Just hours after the Delhi Red Fort bombing, a suicide blast ripped through Islamabad’s court complex. The so-called “attack” bears the unmistakable stamp of Field Marshal Asim Munir's desperation, a false-flag self-goal to project victimhood and delay India’s inevitable retaliation under Operation Sindoor 2.0. But India has made it clear, it won't allow, no megalomaniac narcissist or a tinpot military despot will dictate the terms of its response.

They say lightning never strikes the same place twice. But terrorism, especially the Pakistani variety, has a knack for doing exactly that, and then blaming the weather.

Just hours after the Delhi Red Fort car bombing that killed nine innocent people, a powerful explosion ripped through the Islamabad Judicial Complex, killing twelve. Two capitals, two blasts, two “coincidences” and one unmistakable puppeteer in Rawalpindi’s GHQ.

Field Marshal Asim Munir, the self-promoted Caesar of a collapsing state, seems to have pressed the panic button. Because if India’s Operation Sindoor 2.0 is indeed loading, then the Islamabad blast may well have been Pakistan’s version of “self-harm to gain sympathy.”

Too timed to be a coincidence

The timeline of events itself reads like a script, not chance. The Red Fort blast occurred on Monday evening around 6:45 pm. Barely 18 hours later, at 12:39 pm on Tuesday, the Islamabad court complex was rocked by a suicide explosion. Both attacks featured suicide bombers, both used ANFO-based explosives, and both unfolded precisely as India began dismantling a sprawling Jaish-e-Mohammad (JeM) doctor module spanning Faridabad, Kashmir, and Uttar Pradesh.

Security personnel near the site of blast in Delhi (Source: The Hindu)

This isn’t coincidence. This is choreography. For decades, Pakistan’s deep state has mastered the art of blowing up its own backyard whenever it needs to play the victim card. And right now, Asim Munir desperately needs to look like a victim. Because after the Delhi blast, every intelligence intercept, every seized device, every investigation trail and explosives point directly toward Pakistan-backed JeM, a terror outfit Munir has coddled for years as his personal proxy. In fact, JeM terrorists killed in Operation Sindoor were granted state funeral, attended by senior Pakistani Army officials.

And with Operation Sindoor 2.0 now a matter of when, not if, Islamabad needed a diversion, fast.

Munir’s nightmare: Operation Sindoor 2.0

To understand Munir’s desperation, one must revisit May 2025, when India’s Operation Sindoor shredded Pakistan’s terror ecosystem in one precise, calculated stroke. The operation flattened nine terror camps, ten military bases, and multiple radar stations. It also humiliated the Pakistan Air Force when India’s BrahMos-A cruise missiles struck the Nur Khan airbase, just kilometres away from Pakistan’s nuclear command.

Indian missile damages Pakistan’s Nur Khan airbase (Source: Maxar)
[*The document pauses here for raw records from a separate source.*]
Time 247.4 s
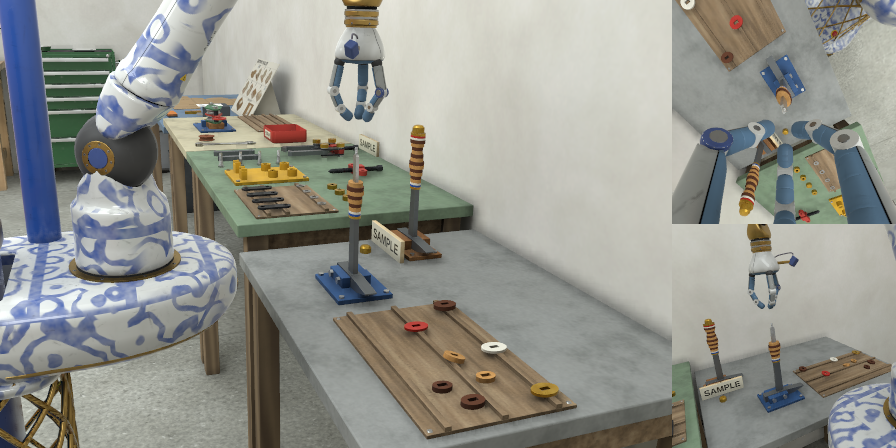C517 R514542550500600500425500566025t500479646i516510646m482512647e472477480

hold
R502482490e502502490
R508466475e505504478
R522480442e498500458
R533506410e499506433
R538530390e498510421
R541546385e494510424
That single strike did more than destroy infrastructure; it destroyed illusions. It told Pakistan, in no uncertain terms: Your nukes no longer shield your terror.
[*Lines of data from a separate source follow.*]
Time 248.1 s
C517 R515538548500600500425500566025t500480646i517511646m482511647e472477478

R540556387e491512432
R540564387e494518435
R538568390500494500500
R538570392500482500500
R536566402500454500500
The fallout was catastrophic for Islamabad. The military establishment broke down under pressure and begged Washington for a ceasefire. India, confident and resolute, refused to even acknowledge Pakistan’s calls for “de-escalation.” This is why Pakistan has bent over itself to talk up US President Donald Trump. The inordinate charm offensive of the US President is an admission that Operation Sindoor was a roaring success that brought Pakistan on its knees.

Asim Munir, the man who presided over this disaster, survived politically only by promoting himself to Field Marshal, hoping a new rank could erase old failures. But now, after the Delhi Red Fort attack, clearly linked to JeM operatives under ISI supervision, Munir knows India’s response could be swift and unforgiving.

And this time, it won’t stop at Balakot or Bahawalpur.

From doctors to bombers: JeM link to Faridabad terror module and Delhi blast

The Delhi attack wasn’t random. It was the last convulsion of a dying network, triggered in panic after Indian agencies busted a major JeM-linked module in Faridabad. This wasn’t a ragtag group of radicals; it was an organised network of doctors, academics, and medical professionals radicalised into running a terror logistics chain.

At the heart of this network was Jamaat-ul-Mominaat, the newly launched women’s wing of JeM, headed by Masood Azhar’s sister, Sadia Azhar, from Bahawalpur. Her key India operative, Dr Shaheena Shahid from Lucknow, was arrested with arms and ammonium nitrate. Her handler, Dr Muzammil Shakeel, a Pulwama native teaching at Al Falah University, Faridabad, was caught with over 2,900 kg of explosive material.

When one of their top operatives, Umar Mohammad, realised the network had been compromised, he allegedly detonated the car bomb near Delhi’s Red Fort, killing nine people. It was a suicidal act of defiance, but it also exposed the depth of Pakistan’s reach inside India’s urban centres.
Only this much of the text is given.